I think because the performance would suffer... but I also think this is needed out of the box.

Wednesday, January 10, 2007 7:54 AM by Manfred

# re: MOSS Search Word Stemming - Part 2

Does any one know, where i can find an example on how to build a custom web part that has the wild card search feature?

Thanks

Monday, January 15, 2007 8:57 AM by Miguel

# re: MOSS Search Word Stemming - Part 2

I agree with the responder just above me - WHERE can we find the steps to create the custom SQL query.  Wildcards do not work 'out of the box' in MOSS 2007.  Get over it.  Help us create a custom SQL part for it then!

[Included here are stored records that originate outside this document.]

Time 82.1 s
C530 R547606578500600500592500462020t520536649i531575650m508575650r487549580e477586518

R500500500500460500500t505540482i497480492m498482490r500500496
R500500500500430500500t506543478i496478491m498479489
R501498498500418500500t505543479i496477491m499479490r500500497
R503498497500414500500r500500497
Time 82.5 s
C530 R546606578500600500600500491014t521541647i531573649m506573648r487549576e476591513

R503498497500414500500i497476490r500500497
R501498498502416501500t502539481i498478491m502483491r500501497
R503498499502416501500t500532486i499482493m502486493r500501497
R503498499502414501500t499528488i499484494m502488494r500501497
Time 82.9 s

Friday, February 02, 2007 10:40 AM by --David

# re: MOSS Search Word Stemming - Part 2

Hi Mike,

I am new in Enterprise Search, i would highly appreciate if you can help me in the following: I have a Document Library called "CVs" that includes Word Documents for our employees' CVs,an example for a file name: Bashir's CV. When i type CV in the search center search box, i only get all the employees' CVs without the URL of the Document Library "CVs". However, if i type CVs, i get the Document Library URL and all the employees' CVs. Should i enable any feature in MOSS?

Thank you in advance

Bashir Jadallah

bjadallah@netways.com

Monday, February 12, 2007 4:48 AM by Bashir Jadallah

# Mike Taghizadeh covering MOSS 2007 Search Capabilities

Mike Taghizadeh covering MOSS 2007 Search Capabilities

Thursday, February 22, 2007 4:40 PM by Lars Fastrup on SharePoint Search

# re: MOSS Search Word Stemming - Part 2

If the configuration to allow stemming is set in the core results web part, will that setting be published to from an authoring environment to a production environment in a WCM publishing scenario? Or, do I have to go to the search page on the production host and make the same config?

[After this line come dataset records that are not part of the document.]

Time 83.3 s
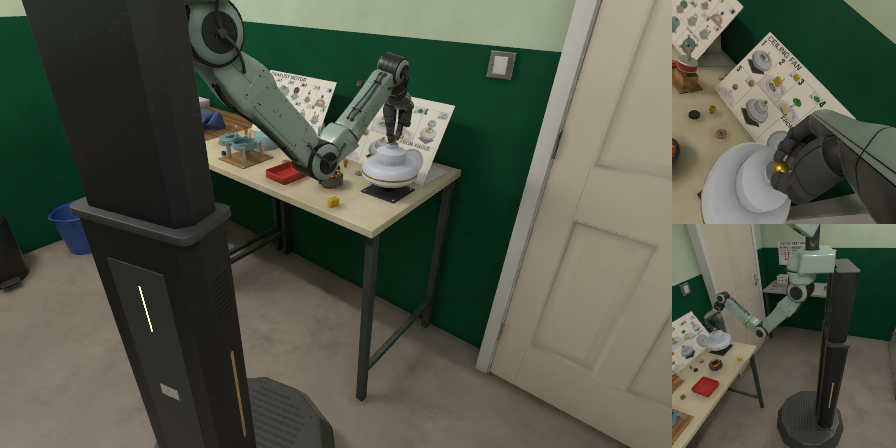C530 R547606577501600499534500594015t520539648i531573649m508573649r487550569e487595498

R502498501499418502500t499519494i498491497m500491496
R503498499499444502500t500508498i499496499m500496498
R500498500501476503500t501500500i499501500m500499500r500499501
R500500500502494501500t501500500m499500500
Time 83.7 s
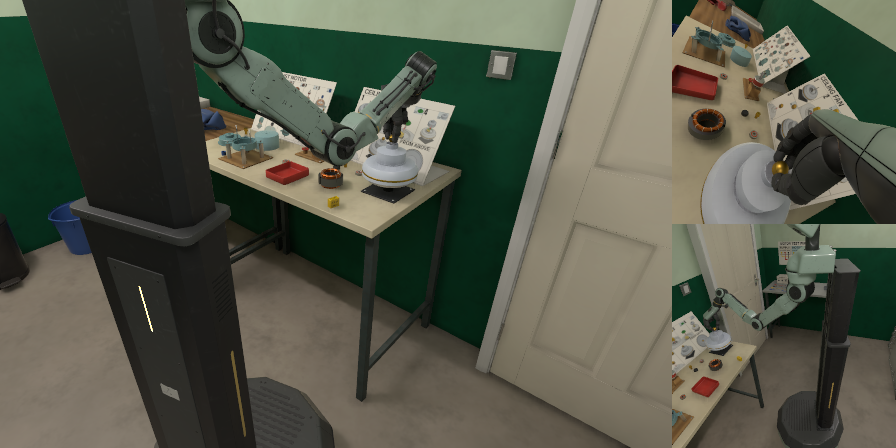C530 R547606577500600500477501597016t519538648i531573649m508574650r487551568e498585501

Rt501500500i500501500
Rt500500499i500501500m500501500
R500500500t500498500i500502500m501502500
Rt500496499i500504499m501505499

Wednesday, July 25, 2007 7:54 AM by Rblitz

# re: MOSS Search Word Stemming - Part 2

I followed your instructions (thanks!!!!), checked the checkbox for enable stemming in the search core results webpart.  Next I did a full crawl.  After the crawl, when I searched for "egger" I got a hit, but "egg" still got me nuthin.  Went back and checked that the box was still checked, which it was.  Am I missing something?

Wednesday, August 29, 2007 2:02 PM by Steve Rubin

# re: MOSS Search Word Stemming - Part 2

Is stemming and word breaker supported on the Danish language?

It works for me on English, but not on Danish even that I have set the Browser language to da-DK.

Do I miss something?

Friday, November 16, 2007 9:07 AM by Keutmann

# re: MOSS Search Word Stemming - Part 2

Ok, if a search engine cannot support wildcard search OOTB as MS says, when its a total failure. I mean why do i have to write a custom web part for a very basic requirement, I  can write a custom web part for custom client needs for example, but not for something that should be out of the box. All what I am saying to my clients, after installing sharepoint, is that to not rely on its search engine. Prove us the contrary and provide wildcard search out of the box!!!!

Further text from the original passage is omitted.